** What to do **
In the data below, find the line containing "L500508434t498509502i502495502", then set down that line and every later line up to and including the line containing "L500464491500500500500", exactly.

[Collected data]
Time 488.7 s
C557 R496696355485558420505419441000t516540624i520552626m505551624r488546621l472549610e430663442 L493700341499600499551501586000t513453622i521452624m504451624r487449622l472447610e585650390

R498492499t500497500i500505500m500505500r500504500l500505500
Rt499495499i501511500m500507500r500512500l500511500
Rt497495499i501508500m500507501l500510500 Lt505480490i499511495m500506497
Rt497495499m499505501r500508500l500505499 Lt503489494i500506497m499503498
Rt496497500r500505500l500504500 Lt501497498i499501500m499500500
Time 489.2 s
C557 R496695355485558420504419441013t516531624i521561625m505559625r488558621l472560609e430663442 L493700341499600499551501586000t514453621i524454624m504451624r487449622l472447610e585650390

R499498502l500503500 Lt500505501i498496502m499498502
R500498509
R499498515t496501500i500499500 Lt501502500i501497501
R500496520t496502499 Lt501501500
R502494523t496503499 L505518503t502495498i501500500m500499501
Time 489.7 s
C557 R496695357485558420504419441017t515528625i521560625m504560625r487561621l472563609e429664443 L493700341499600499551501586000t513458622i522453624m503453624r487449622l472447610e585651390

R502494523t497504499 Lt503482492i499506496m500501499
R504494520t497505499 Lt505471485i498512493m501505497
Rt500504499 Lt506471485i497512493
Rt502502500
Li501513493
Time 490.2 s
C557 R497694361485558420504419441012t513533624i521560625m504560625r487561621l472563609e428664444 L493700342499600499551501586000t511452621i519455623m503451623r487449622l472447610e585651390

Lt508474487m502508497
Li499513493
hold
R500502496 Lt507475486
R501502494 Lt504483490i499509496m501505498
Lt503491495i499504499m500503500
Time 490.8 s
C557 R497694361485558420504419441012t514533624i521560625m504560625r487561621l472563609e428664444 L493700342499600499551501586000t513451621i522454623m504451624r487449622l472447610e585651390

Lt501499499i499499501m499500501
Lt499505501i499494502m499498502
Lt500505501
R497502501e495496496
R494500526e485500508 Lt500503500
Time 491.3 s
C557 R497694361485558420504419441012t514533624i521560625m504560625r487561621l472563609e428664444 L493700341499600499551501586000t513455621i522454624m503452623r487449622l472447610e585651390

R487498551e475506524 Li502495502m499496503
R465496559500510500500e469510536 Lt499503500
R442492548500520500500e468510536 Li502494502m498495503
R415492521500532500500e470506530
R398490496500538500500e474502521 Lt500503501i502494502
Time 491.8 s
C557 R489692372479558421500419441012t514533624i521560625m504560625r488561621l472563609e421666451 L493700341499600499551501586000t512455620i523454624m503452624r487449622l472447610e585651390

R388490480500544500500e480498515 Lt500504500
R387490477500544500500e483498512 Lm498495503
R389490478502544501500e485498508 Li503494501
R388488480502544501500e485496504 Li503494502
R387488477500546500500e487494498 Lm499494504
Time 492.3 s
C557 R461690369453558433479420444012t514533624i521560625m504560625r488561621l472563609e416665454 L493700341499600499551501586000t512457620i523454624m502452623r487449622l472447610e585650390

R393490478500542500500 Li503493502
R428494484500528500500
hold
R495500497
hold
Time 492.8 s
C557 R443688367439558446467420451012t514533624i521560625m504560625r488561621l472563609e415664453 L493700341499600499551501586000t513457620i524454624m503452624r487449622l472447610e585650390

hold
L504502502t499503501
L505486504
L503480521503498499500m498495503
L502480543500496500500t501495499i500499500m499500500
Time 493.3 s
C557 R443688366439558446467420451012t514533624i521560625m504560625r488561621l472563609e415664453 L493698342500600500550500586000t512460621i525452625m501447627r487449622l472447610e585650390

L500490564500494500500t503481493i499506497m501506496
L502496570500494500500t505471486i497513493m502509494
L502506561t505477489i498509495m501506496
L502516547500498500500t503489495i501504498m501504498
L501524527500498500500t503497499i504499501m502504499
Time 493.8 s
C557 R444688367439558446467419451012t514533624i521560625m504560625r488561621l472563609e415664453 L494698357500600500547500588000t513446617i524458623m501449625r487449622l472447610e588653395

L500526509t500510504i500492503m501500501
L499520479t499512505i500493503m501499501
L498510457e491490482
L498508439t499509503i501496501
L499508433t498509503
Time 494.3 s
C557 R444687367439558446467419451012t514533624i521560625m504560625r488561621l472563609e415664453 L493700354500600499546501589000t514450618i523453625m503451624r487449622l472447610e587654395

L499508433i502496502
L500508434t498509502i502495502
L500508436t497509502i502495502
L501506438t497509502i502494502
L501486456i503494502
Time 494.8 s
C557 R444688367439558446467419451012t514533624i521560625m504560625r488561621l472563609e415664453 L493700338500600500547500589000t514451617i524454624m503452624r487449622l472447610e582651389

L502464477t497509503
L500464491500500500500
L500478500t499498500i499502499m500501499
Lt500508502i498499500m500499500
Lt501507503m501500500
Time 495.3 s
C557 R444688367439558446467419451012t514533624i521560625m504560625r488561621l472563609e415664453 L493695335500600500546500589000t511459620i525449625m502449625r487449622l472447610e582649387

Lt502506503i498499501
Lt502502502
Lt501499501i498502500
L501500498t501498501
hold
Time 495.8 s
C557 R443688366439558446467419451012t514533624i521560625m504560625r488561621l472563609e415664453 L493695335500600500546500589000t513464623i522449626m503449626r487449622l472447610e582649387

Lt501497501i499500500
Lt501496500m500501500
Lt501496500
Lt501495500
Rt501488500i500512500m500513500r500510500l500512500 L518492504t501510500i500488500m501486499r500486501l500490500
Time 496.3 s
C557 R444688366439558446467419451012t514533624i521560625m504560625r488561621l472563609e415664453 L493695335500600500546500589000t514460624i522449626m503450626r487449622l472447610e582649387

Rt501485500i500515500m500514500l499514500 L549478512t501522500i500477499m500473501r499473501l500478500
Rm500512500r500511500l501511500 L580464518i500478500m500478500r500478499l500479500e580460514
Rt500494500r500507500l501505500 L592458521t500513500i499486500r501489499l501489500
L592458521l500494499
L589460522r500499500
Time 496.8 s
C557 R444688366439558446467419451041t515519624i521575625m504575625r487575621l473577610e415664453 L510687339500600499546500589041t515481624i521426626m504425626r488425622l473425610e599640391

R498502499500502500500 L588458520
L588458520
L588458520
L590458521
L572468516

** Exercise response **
L500508434t498509502i502495502
L500508436t497509502i502495502
L501506438t497509502i502494502
L501486456i503494502
Time 494.8 s
C557 R444688367439558446467419451012t514533624i521560625m504560625r488561621l472563609e415664453 L493700338500600500547500589000t514451617i524454624m503452624r487449622l472447610e582651389

L502464477t497509503
L500464491500500500500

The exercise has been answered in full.